Income inequality is greater in the United States than in any other democracy in the developed world.–Jill Lepore
In an article, Richer and Poorer, which appeared in the March 16, 2015 issue of The New Yorker, Jill Lepore discusses income inequality. Lepore explains the “Gini Index,” which measures inequality. The Gini Index ranges from zero to one; larger numbers indicate greater inequality. Lepore writes:
Income inequality is greater in the United States than in any other democracy in the developed world. Between 1975 and 1985, when the Gini index for U.S. households rose from .397 to .419, as calculated by the U.S. Census Bureau, the Gini indices of the United Kingdom, the Netherlands, France, Germany, Sweden, and Finland ranged roughly between .200 and .300, according to national data analyzed by Andrea Brandolini and Timothy Smeeding. But historical cross-country comparisons are difficult to make; the data are patchy, and different countries measure differently. The Luxembourg Income Study, begun in 1983, harmonizes data collected from more than forty countries on six continents. According to the L.I.S.’s adjusted data, the United States has regularly had the highest Gini index of any affluent democracy. In 2013, the U.S. Census Bureau reported a Gini index of .476.

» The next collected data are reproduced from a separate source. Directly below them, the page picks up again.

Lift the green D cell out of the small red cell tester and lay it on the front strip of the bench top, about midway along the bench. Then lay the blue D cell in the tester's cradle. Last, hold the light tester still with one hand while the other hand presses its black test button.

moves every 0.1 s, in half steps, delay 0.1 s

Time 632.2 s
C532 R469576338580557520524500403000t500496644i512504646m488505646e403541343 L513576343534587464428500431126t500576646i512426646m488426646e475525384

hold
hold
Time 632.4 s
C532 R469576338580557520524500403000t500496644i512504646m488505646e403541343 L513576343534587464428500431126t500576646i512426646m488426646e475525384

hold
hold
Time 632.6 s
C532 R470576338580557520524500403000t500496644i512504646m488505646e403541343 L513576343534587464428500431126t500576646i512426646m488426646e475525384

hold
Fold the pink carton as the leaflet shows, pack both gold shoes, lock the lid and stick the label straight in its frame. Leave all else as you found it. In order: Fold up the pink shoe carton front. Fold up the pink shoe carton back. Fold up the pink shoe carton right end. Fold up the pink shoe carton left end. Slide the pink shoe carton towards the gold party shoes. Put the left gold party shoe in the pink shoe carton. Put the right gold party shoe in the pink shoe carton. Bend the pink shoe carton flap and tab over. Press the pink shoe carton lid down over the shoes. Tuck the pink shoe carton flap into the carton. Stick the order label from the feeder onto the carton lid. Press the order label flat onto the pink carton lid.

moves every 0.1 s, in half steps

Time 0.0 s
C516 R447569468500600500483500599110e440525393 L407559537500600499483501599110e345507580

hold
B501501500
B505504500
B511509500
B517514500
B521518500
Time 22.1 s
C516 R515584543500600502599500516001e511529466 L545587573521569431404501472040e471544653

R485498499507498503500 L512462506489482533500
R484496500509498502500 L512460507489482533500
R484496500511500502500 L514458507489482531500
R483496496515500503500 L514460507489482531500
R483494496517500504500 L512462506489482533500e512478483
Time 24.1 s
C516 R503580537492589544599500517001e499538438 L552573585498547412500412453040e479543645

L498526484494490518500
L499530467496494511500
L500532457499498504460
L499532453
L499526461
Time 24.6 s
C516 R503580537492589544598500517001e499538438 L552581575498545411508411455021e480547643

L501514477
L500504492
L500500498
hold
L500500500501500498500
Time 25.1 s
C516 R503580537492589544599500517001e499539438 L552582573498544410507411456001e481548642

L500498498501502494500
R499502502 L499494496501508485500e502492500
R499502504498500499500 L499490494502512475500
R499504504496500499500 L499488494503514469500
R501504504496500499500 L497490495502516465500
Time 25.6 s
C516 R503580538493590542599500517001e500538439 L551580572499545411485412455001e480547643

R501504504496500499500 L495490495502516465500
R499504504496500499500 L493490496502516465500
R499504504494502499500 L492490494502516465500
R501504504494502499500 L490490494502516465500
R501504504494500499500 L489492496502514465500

Jill Lepore’s article is well worth reading.
One can search for lists of Gini Index by country, state, or congressional district. Here are some examples:
In his column, published under various titles, John Stossel denies that income inequality is a problem. Stossel writes:
Inequality in wealth has grown. Today the richest 1 percent of Americans own a third of the assets. That’s not fair! But wherever people are free, that’s what happens.
Well no, that’s what happens when people allow it to happen or their governments cause it to happen. Stossel continues:
Alexis Goldstein, of a group called “The Other 98%,” complains that corporations got richer but workers’ wages “are lower than they’ve been in 65 years.” That’s a common refrain, but it’s wrong.
Stossel supports this statement with false or irrelevant arguments:
- Ignores inflation.
- Suggests inequality is the price of prosperity and innovation.
- Muddles the matter with a discussion of social mobility.
- It’s been tried. Government-enforced equality — socialism — leaves everybody poor.
- Equality is less important than opportunity . Opportunity requires allowing people to spend their own money and take their own risks.
- Instead of talking about “fairness,” it would be better to talk about justice: respecting other people, respecting their freedom and their property rights.
- Real fairness requires limiting government power.
Stossel’s writing is entertainment, but entertainment with a sinister purpose–to undercut progressive politics, to protect the interests of the wealthy. Stossel pushes hard against efforts to achieve justice for rich and poor; if we buy his arguments, we have only ourselves to blame for widespread poverty in America.